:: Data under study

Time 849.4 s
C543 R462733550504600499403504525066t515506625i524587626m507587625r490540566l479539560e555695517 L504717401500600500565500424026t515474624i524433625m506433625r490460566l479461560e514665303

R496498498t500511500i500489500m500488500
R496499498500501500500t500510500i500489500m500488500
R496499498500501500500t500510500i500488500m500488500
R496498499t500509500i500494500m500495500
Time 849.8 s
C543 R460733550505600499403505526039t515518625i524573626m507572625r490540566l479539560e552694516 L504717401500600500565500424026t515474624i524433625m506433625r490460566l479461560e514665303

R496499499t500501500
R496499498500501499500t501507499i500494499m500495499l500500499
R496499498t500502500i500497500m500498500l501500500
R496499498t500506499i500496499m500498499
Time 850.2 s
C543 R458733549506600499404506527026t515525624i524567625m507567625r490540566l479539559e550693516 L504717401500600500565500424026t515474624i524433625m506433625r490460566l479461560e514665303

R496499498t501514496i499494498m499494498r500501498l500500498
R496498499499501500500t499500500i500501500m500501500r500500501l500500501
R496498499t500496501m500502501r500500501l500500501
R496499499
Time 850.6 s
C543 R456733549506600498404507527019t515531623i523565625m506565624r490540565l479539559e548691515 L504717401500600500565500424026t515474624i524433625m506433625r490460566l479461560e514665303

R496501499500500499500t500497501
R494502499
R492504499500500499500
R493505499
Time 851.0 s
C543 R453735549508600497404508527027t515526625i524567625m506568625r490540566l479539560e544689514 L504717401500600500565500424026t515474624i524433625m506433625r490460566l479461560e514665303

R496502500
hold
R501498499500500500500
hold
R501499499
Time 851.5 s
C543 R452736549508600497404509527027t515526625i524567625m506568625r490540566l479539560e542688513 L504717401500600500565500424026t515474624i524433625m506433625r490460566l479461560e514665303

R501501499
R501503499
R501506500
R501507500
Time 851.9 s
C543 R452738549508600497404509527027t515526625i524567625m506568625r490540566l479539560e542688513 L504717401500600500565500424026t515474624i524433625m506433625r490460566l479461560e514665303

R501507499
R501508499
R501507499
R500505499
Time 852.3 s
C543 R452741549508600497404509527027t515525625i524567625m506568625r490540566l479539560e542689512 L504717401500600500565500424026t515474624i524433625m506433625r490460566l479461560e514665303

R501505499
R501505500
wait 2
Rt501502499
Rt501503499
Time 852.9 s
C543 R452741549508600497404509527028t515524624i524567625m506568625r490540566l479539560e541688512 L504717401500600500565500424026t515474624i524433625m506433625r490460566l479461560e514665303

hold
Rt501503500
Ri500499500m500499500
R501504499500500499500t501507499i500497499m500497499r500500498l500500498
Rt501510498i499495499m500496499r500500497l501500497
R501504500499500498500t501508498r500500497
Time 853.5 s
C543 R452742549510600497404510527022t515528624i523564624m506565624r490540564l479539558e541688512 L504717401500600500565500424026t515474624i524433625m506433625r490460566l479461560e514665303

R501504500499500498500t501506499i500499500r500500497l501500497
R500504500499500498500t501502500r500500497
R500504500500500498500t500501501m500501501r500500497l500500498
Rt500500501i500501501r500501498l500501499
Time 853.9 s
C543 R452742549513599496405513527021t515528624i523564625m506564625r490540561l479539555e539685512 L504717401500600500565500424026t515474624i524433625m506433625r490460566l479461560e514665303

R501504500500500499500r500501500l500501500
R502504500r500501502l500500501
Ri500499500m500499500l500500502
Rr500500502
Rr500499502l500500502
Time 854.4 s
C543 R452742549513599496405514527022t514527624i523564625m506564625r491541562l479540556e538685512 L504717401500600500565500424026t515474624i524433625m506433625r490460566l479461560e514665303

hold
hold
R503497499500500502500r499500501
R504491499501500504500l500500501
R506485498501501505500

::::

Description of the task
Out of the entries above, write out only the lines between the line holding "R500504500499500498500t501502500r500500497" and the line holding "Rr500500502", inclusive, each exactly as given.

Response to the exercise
R500504500499500498500t501502500r500500497
R500504500500500498500t500501501m500501501r500500497l500500498
Rt500500501i500501501r500501498l500501499
Time 853.9 s
C543 R452742549513599496405513527021t515528624i523564625m506564625r490540561l479539555e539685512 L504717401500600500565500424026t515474624i524433625m506433625r490460566l479461560e514665303

R501504500500500499500r500501500l500501500
R502504500r500501502l500500501
Ri500499500m500499500l500500502
Rr500500502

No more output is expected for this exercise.